Results from DuPage County, once the center of suburban Republicanism, were especially telling. Bailey lost to Pritzker by more than 51,000 votes in DuPage, and GOP challengers in several congressional districts lost to Democratic incumbents by a total of more than 45,000 votes.

In a Supreme Court race, Republican Justice Mike Burke of Elmhurst, which is in DuPage, lost the county to Democrat Mary Kay O’Brien of Essex by nearly 32,000 votes.

Gwen Henry, a former Wheaton mayor who has been DuPage County treasurer since 2006, was a rare GOP bright spot, winning reelection by more than 11,000 votes. But former state Rep.
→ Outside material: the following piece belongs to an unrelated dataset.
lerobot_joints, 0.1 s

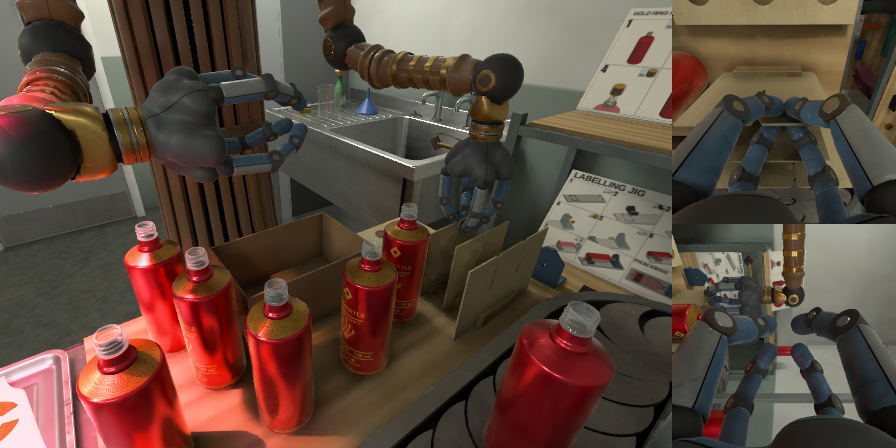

Deb Conroy of Villa Park became the first woman in history and first Democrat in 75 years to win the race for county board chair.

The results in DuPage, the state party analysis said, proved that “not all Republican voters voted for all Republican candidates.”

The analysis was presented to Republicans in early December at a postelection meeting of the state Republican Central Committee attended by more than 100 political activists and rural grassroots supporters, most of whom contended the state GOP did not do enough to help Bailey.

Some activists accused GOP leaders of using the data presentation as a stall tactic to keep them from voicing their frustration in a public comment period.

At the session, state GOP Chair Don Tracy said the data reflected the need for the party to put a newfound emphasis on recapturing the suburbs, but he offered no game plan.

In their op-ed, the four “Eastern Bloc” lawmakers said they were not contending “that conservatives should be held harmless for the election debacle this year” and that “electability, capability and political talent are also essential ingredients to be politically successful in Illinois.”

But they also wrote that “the base of our party is tired of being ignored.”

“We need an actual message,” the lawmakers said.

For Republicans to be successful, however, the data indicates any message must play to a suburban voting population whose diversity, ideology and values are increasingly at odds with the declining rural populations the four legislators represent.